In reply to Ayrton:
a) great thing. have fun.
b) decent film idea so long as you avoid all the usual dull cliches many amature films fall into, ie making it about you, rather than about the trip. even the climbing gets boring fast if its not super duper amazing.
but a good road trip/travel bio with climbing as a personal narrative could work - mind you, everything else has to be interesting too. 30mins of grunting, repeats and climbers lingo wont keep many asses on seats.
tips:
show local stuff, and not just zany 'freakin hardcore man' shit (its not a snow boarding film).
avoid cliches and give some sincere depth (token temples and fried cockroaches in thailand isnt interesting)
give some 'why' to it (show some process, give things a reason)
be someone interesting (yet another 'dude' whooping it up with no views on the world throws away the films star actor. be an interesting person doing interesting things).

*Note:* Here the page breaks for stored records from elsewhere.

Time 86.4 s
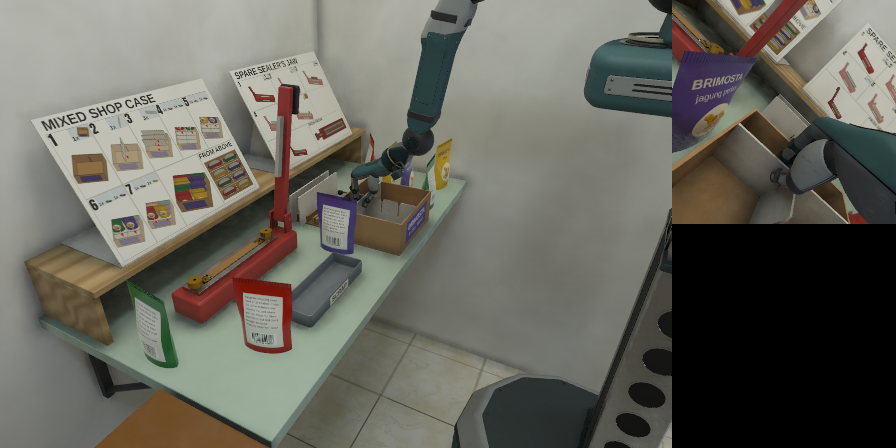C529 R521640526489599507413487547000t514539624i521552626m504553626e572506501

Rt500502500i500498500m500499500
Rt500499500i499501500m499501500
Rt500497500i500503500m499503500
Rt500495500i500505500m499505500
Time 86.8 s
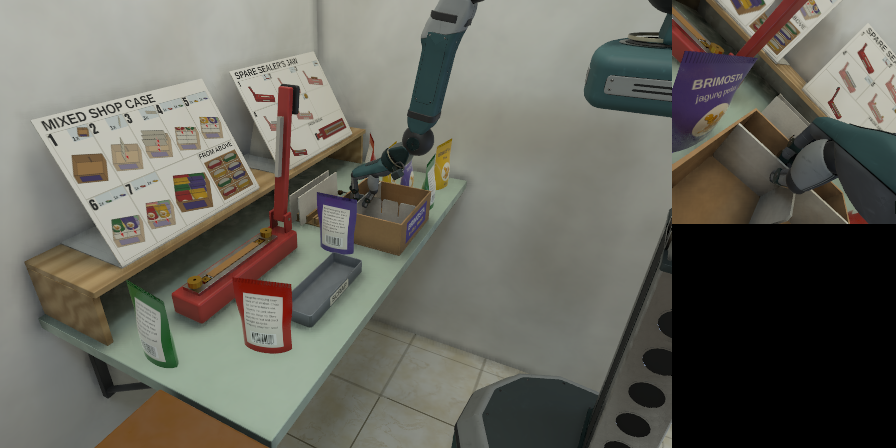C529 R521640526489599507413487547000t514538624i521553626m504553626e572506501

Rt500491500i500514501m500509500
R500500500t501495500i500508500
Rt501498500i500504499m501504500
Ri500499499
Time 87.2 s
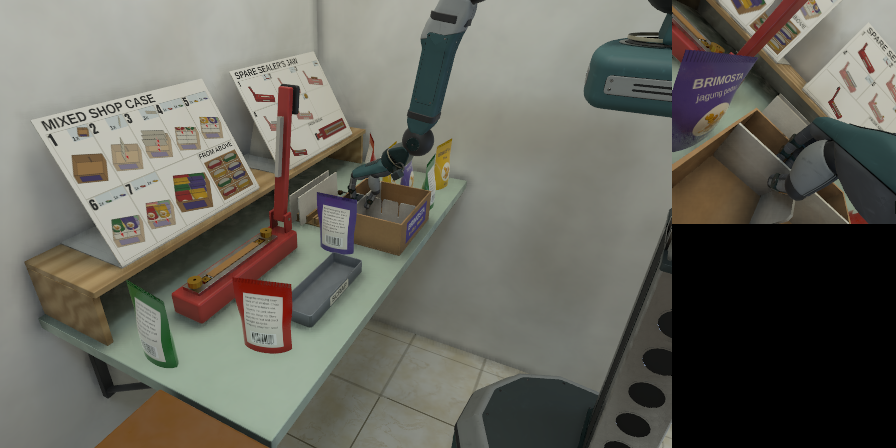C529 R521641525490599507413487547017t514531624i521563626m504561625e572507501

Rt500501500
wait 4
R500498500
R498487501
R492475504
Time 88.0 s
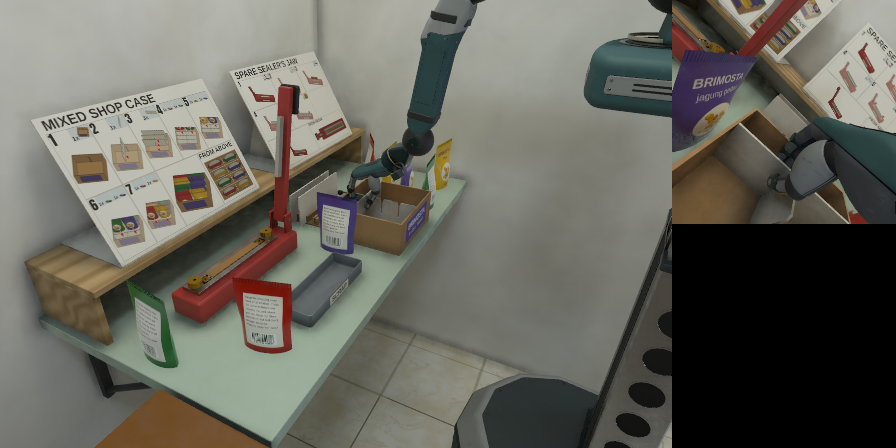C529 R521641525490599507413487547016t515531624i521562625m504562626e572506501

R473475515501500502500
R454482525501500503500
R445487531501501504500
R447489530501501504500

go beyond lonely planet (weve all seen the usual culture shock stuff like cheao thai bungalows, flushing toilets in australia and fat people with guns in the us - give us something new).
tits (if all else fails, at least have girls in bikinis)
that may sound picky, but after seeing loads of climbing films, tho ones i remember are not for the climbing but for the 'where, who and how'.
in your research, look beyond climbing films for ideas (both to pursue and avoid). other genres like kayaking, war tourism and foodism often have interesting ideas - climbing films are pretty unsophisticated really.
if you drop by japan let me know. some good granite, weird shit and i will hold your camera for a few days.